Whitelisting Internal Networks
Use NGINX’s geo and map directives to skip rate limiting for trusted networks:
upstream redis {
server 127.0.0.1:6379;
keepalive 1024;
}
upstream app_backend {
server 127.0.0.1:8080;
}
geo $limit {
default 1;
10.0.0.0/8 0;
172.16.0.0/12 0;
192.168.0.0/16 0;
}
map $limit $limit_key {
0 "";
1 $remote_addr;
}
server {
listen 80;
server_name example.com;
location / {
rate_limit $limit_key requests=30 period=1m burst=15;
rate_limit_pass redis;
rate_limit_headers on;
rate_limit_status 429;
proxy_pass http://app_backend;
}
}
When $limit_key is empty, the rate limit check is skipped. Internal services communicate freely while external traffic remains protected.
Production Timeout Tuning
In high-traffic environments, reduce Redis timeouts to fail fast:
upstream redis {
server 127.0.0.1:6379;
keepalive 1024;
}
server {
listen 80;
server_name example.com;
rate_limit_connect_timeout 100ms;
rate_limit_send_timeout 100ms;
rate_limit_read_timeout 100ms;
location /api/ {
rate_limit $remote_addr requests=60 period=1m burst=30;
rate_limit_pass redis;
rate_limit_headers on;
rate_limit_status 429;
proxy_pass http://api_backend;
}
}
Important Caveats
The return Directive Bypasses Rate Limiting
The NGINX return directive runs during the rewrite phase, before the preaccess phase where rate limiting executes. As a result, return short-circuits the rate limit check entirely:
# WARNING: rate limiting will NOT work here!
location /api {
rate_limit $remote_addr requests=10 period=1m burst=5;
rate_limit_pass redis;
return 200 "OK"; # Bypasses rate limiting!
}
Instead, use proxy_pass or try_files:
# CORRECT: rate limiting works with proxy_pass
location /api {
rate_limit $remote_addr requests=10 period=1m burst=5;
rate_limit_pass redis;
proxy_pass http://backend;
}
SELinux on RHEL-Based Systems
If NGINX cannot connect to Redis, you may see “Permission denied” errors in the NGINX error log. SELinux blocks the connection by default. Allow it with:
sudo setsebool -P httpd_can_network_connect 1
Redis High Availability
If Redis becomes unavailable, the module returns HTTP 503 (Service Temporarily Unavailable). Handle this gracefully with a fallback location:
error_page 502 503 = @fallback;
location @fallback {
# Allow the request through without rate limiting
proxy_pass http://backend;
}
Note that both 502 and 503 should be caught — the module may return either depending on the failure mode. For production, consider Redis Sentinel or Redis Cluster for automatic failover.

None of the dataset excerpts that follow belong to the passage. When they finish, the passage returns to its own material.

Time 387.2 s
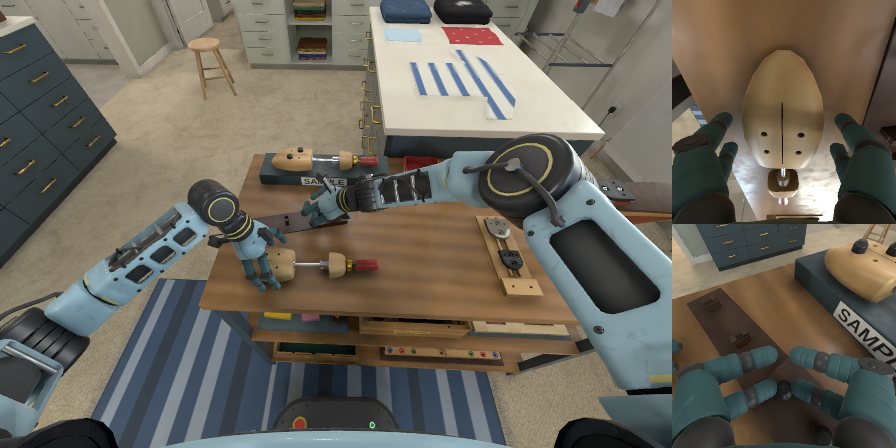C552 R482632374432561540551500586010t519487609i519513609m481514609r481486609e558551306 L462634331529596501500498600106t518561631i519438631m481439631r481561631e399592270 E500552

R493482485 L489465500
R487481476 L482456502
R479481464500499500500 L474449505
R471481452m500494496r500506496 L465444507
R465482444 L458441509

Testing Your Configuration
After configuring rate limiting, verify everything works. First, test syntax:
sudo nginx -t
Then reload and send test requests:
sudo systemctl reload nginx
Observe the NGINX Redis rate limit headers by sending a burst:
for i in $(seq 1 10); do
echo "=== Request $i ==="
curl -sI http://localhost/api/ | grep -E "HTTP/|X-RateLimit|Retry"
done
You should see X-RateLimit-Remaining decrease with each request. Eventually, HTTP 429 responses appear with Retry-After.

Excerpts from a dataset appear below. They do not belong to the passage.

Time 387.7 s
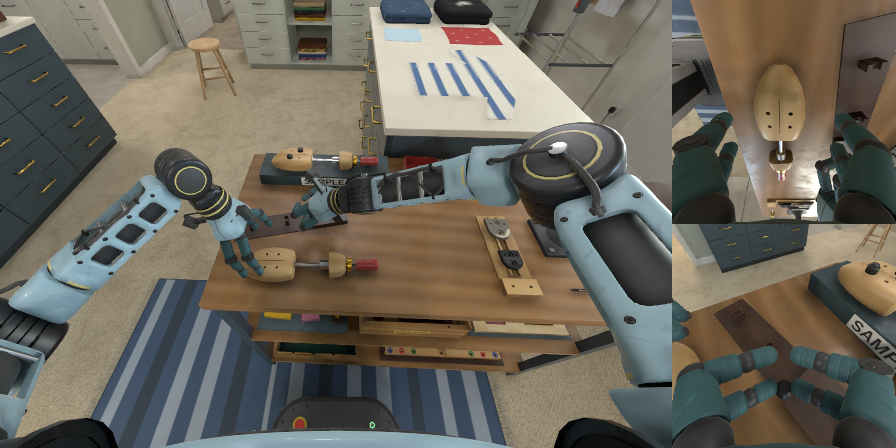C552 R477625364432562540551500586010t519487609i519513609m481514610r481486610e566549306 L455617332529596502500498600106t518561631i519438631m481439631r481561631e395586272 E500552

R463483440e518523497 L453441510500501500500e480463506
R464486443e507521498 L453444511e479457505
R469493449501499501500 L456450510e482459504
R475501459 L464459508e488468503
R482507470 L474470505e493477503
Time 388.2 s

Inspect Redis keys directly:
redis-cli KEYS "*"
Peek at a key’s state without consuming a token:
redis-cli RATER.LIMIT mykey 10 30 60 0
Performance Considerations
Each rate-limited request adds one Redis round-trip. To minimize latency:
- Use
keepaliveconnections: Thekeepalive 1024directive avoids TCP handshake overhead - Run Redis locally: A local round-trip adds less than 0.1ms
- Tune timeouts: Set connect/send/read timeouts to 100–500ms so Redis outages do not block requests
- Rate limit selectively: Apply limits only to sensitive endpoints (APIs, login pages, forms)
Troubleshooting
“unknown directive rate_limit”
The module is not loaded. Add to nginx.conf:
load_module modules/ngx_http_rate_limit_module.so;
Confirm the file exists:
ls /usr/lib64/nginx/modules/ngx_http_rate_limit_module.so
502 or 503 Errors on Rate-Limited Locations
NGINX cannot reach Redis. Check these items:
- Redis is running:
redis-cli ping→PONG - The redis-rate-limiter module is loaded:
redis-cli MODULE LIST→rater - SELinux allows connections:
setsebool -P httpd_can_network_connect 1 - The upstream address and port are correct
Rate Limiting Not Activating
Requests always pass through without limiting? Check:
- You are not using
returnin the same location - The rate limit key is not empty (empty keys skip the check)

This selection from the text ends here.